IMDB sentiment analysis with QRNN's

Written 15 Mar 2017 by Sergei Turukin


Some time ago MetaMind published a paper on Quasi-recurrent neural networks. See their blog post for some nice explanations. My particular interest in QRNN was because deepvoice paper used them as “conditioning” part for synthesis model.

Toy problem definition

In a paper authors used several problems to demonstate novel networks: sentiment analysis, language modeling and character-level translation. This post describes how to implement QRNN network and perform sentiment analysis experiment with IMDB dataset.

In his post James Bradbury mentioned he used chainer for his experiments and published chainer implementation of QRNN layer. That’s very convenient and useful. Thanks to him! We will be using his implementation (as well as modified chainer) in our experiments.
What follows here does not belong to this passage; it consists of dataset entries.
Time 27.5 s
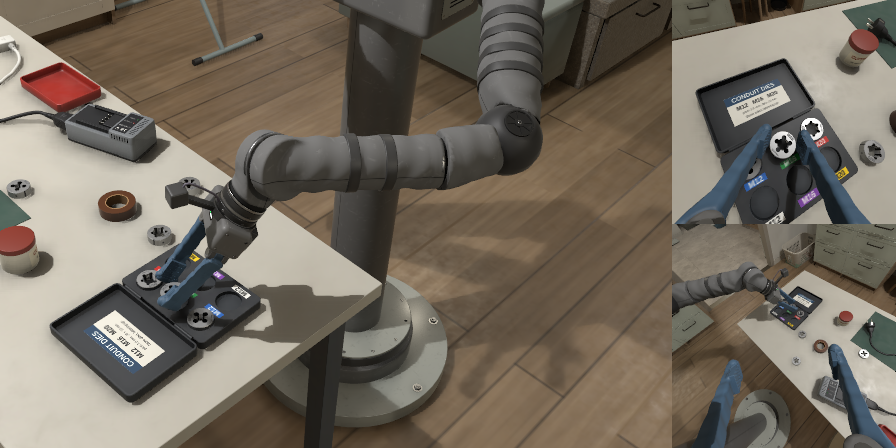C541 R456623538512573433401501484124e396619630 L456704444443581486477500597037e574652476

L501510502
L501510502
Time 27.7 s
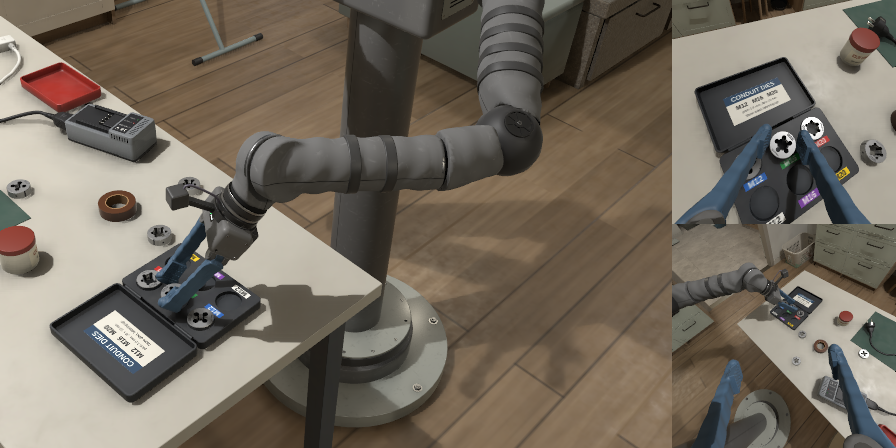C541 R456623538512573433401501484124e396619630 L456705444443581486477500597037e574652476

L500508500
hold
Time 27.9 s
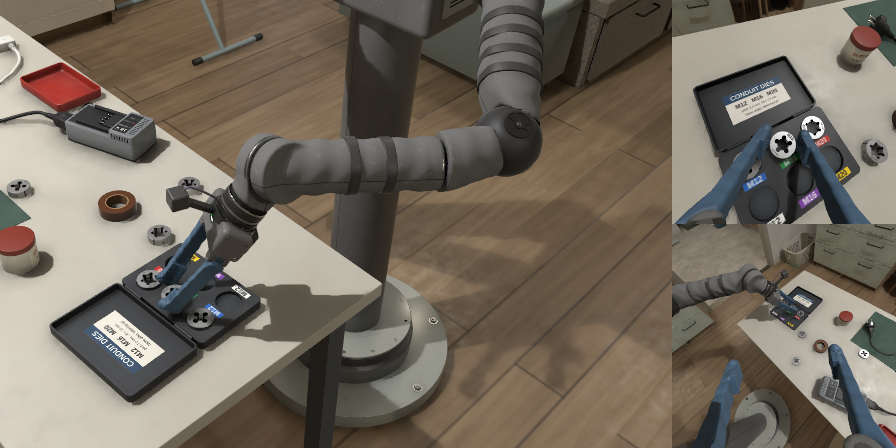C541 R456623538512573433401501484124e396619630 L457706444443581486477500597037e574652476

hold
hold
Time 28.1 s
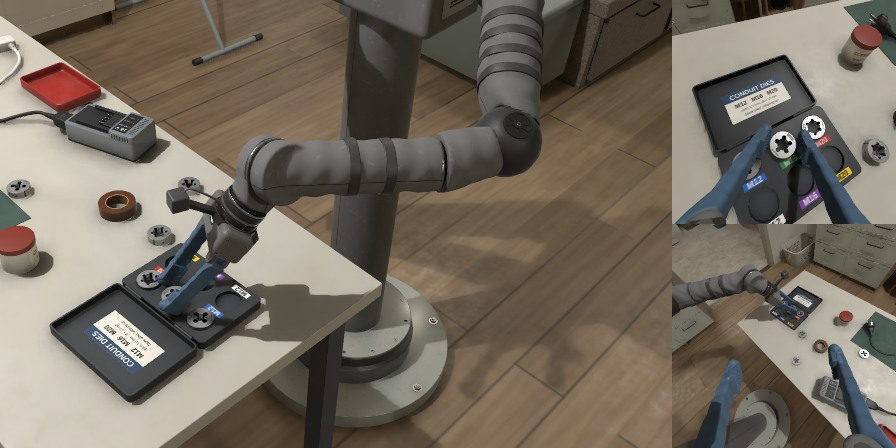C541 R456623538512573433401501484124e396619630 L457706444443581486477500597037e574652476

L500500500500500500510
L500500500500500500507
You can find whole QRNN model implementation in my repo in case you’re interested.

IMDB dataset

Stanford offers IMDb dataset of their website. Basically it’s well-balanced dataset: it consists of 25k positive and 25k negative samples. Every sample is a short description with a 10-scale rating. Samples are split into pos/ and neg/ folders. As a bonus, dataset containes bag-of-words representations and vocabulary file.
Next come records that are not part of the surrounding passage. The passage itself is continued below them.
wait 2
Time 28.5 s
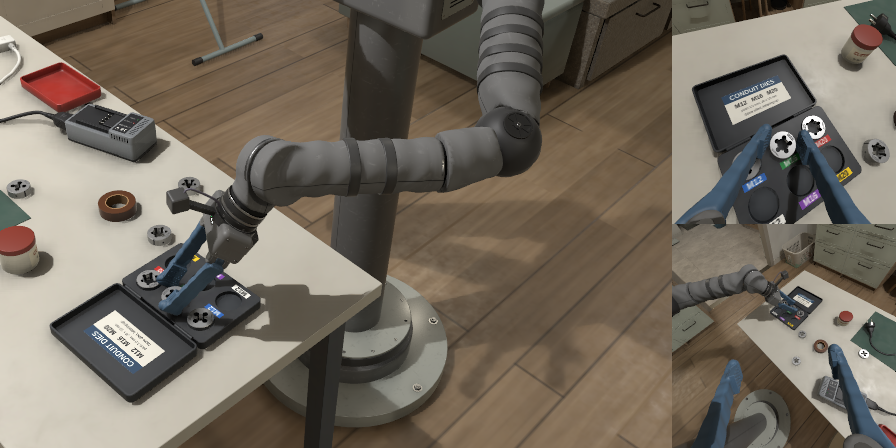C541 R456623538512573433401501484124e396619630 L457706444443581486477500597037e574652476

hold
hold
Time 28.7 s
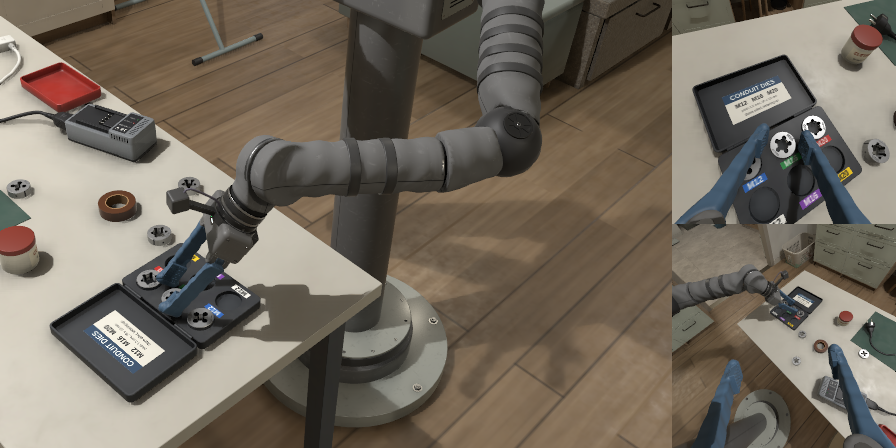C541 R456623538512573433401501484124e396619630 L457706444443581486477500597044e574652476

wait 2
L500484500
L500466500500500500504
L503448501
To replicate paper experiment setup we will also need GloVe embeddings.

word vectors initialized using 300-dimensional cased GloVe embeddings

Here you can download cased 300-dimensional embeddings from common crawl.

Data preparation and preprocessing

Data preparation includes several steps: first we need to convert dataset samples from ascii text into numbers, that is create mapping word -> number. We have to create vocabulary first. Then we can turn text into vector of integers using create vocabulary as a reference.

  1. Create vocabulary
  2. Convert text samples into vectors of integers

I used glove_to_npy.py script that performs data conversion. For it to work one will need to pass GloVe embeddings to it (as a text file) and specify output path for both embeddings and vocabulary. We will use vocabulary for dataset creation and embeddings for weights initialization.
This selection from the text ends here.